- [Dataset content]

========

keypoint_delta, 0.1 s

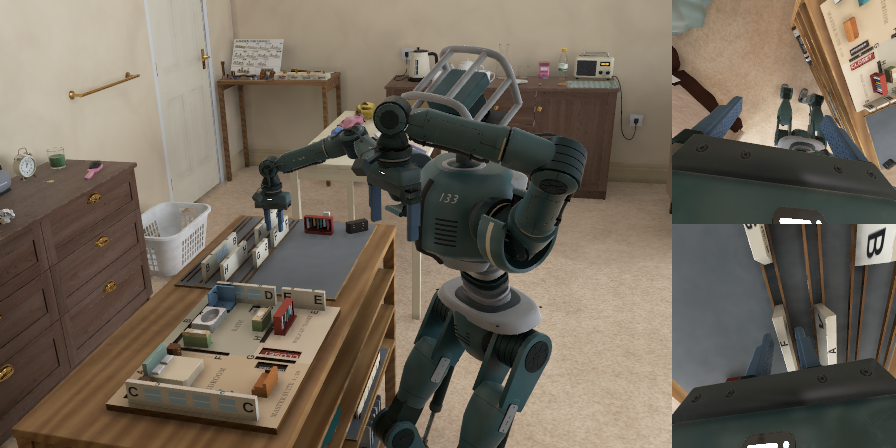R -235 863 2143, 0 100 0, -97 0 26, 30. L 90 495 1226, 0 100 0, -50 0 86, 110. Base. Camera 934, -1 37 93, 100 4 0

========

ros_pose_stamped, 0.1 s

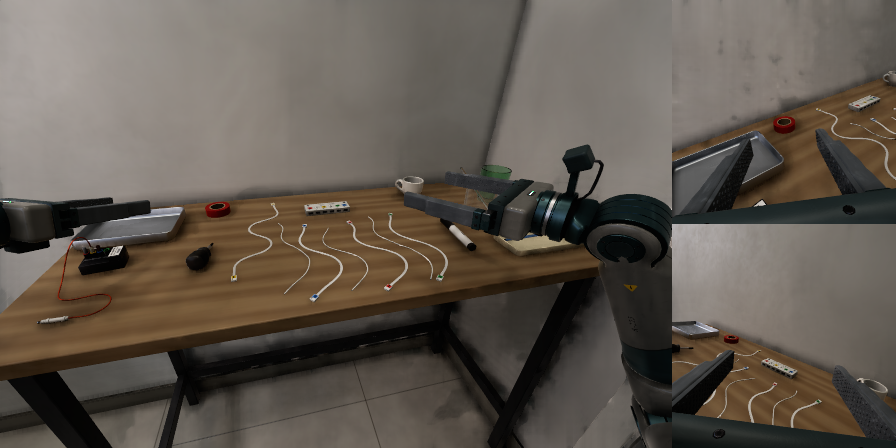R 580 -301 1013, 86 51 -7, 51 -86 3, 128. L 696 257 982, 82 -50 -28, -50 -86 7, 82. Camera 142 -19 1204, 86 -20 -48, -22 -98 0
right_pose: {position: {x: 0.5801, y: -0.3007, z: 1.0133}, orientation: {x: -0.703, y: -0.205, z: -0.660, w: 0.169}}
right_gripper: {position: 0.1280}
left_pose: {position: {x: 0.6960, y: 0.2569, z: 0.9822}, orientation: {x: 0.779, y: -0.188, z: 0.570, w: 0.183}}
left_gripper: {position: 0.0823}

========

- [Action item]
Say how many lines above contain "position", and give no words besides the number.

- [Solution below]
4